Adeus, adeus. Eu queria ter dito adeus também. Acredite, eu não imploraria para você ficar.
Você foi injusta, Clarissa. Eu também tinha sonhos. Queria ir a Paris, praticar ioga, visitar velhos parentes, aprender alemão, jogar bilhar no boteco, conhecer o zoológico, ir mais ao cinema. Eu queria tanta coisa, mas você era, naquele momento, a única pessoa com quem eu queria estar. Eu te permiti ter amigos, te permiti ter o próprio mundo, o próprio gosto, te deixei tanta coisa, e você só me deixou a mim mesmo. Clarissa, você foi embora.
Entendo que é para sempre, que foi o ultimo adeus (ah, quantas brigas nossas acabaram em “último adeus”), mas sinto aqui dentro de mim, naquele ponto machucado que a agonia se instala, que você vai voltar, e mais bonita, e mais alegre, e mais cheia de vida, e ainda mais sozinha do que as outras vezes.
Você se lembra que pedi para não dilacerar meu coração? Não me importo de estar sofrendo novamente pelo que você me fez, mas me lembro tão claramente do seu sorriso, Clarissa, você me disse palavras tão bonitas e suaves. Sua voz adocicada me toma a mente de forma tão intensa, que posso te sentir aqui comigo, acariciando meus cabelos louros, apertando minha mão.
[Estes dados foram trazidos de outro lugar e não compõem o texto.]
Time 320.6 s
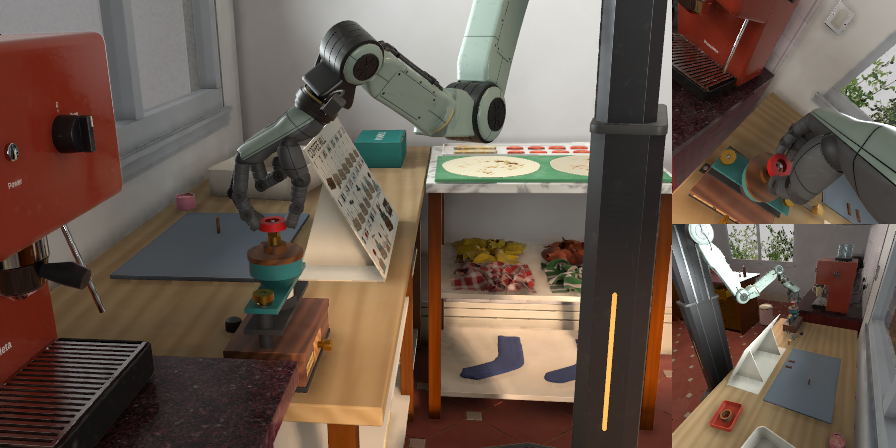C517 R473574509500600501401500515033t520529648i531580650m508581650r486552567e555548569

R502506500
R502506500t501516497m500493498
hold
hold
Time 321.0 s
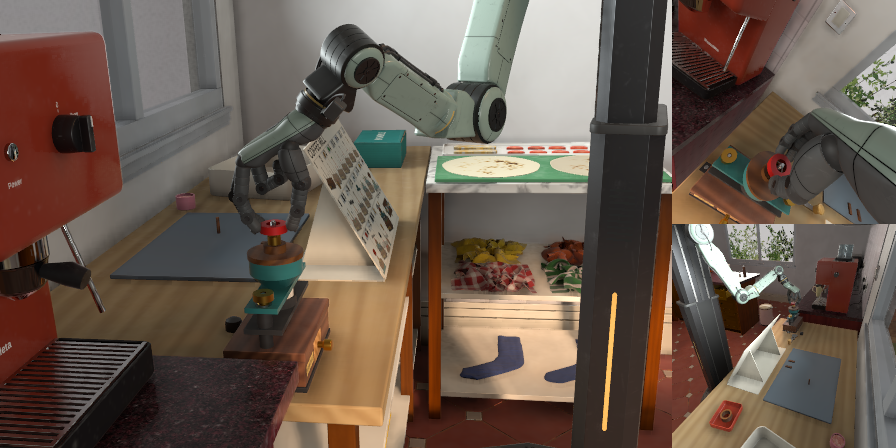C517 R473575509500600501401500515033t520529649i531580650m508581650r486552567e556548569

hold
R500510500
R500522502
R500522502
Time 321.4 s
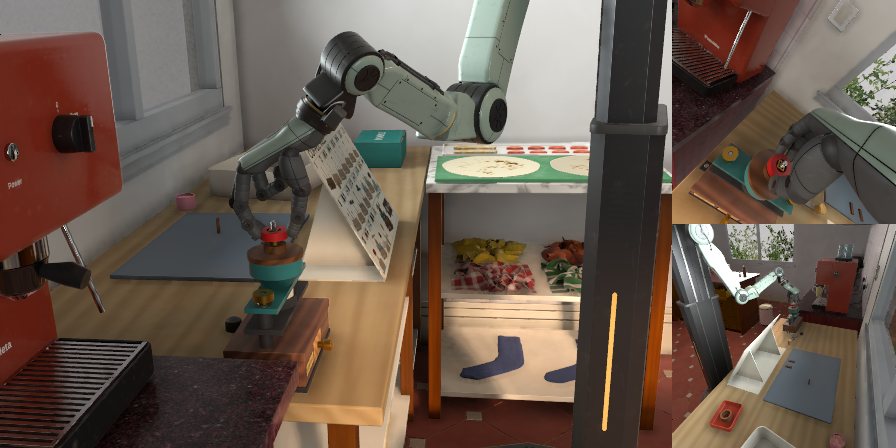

Ah, mon aimé, peço que me desculpe por ser tão romântica. A verdade é que sinto mesmo sua falta, e sinto tanto medo de nunca mais te ver, tanto medo de você ter realmente ido embora.Dentro desse quarto verde, olho para todos os cantos, procurando algo seu, procurando os teus braços para me confortar, e me sinto a pessoa mais incapaz do mundo, pois agora todos os sentimentos que me ocorrem formam poesias lindas, mas só consigo repetir seu nome: Clarissa, Clarissa.Se nadas paredes verdes não restou nem ao menos sue retrato, imagino então a sala, toda branca, será que restou seus sapatos altos? Seus livros do Kerouac? Seus enfeites importados?Clarissa, entenda que somente sai da frente do espelho porque precisava saber o que restou de você na casa, e que eu não voltei porque precisava encontrar qualquer coisa sua dentro do cinema, da lanchonete, do bar, do novo amante.Eu não achei nada que te pertencesse. Aquele filme do Hitchcock era preferência minha, o suco na lanchonete tinha o mesmo gosto agradável do “antes – de - você”, de “durante-você” e que teria também “depois-de-você”, e no bar, Clarissa, encontrei as músicas que ouvi a vida toda sem você, encontrei bebidas que já eram charmosas antes mesmo de eu te conhecer, e o novo amante, minha querida, foi escolhido a dedo para eu poder projetar toda a alegria que resgato da juventude, dos sonhos de criança, que não permiti que se mofassem antes das tentativas. E sabe, Clarissa, no espelho ficará eternamente projetado o conformismo de um grande amor perdido, e nos novos amantes (que terão muitos, para mim e para você) projetarei apenas seus sorrisos, Clarissa, você não sabe o quanto é linda quando sorri.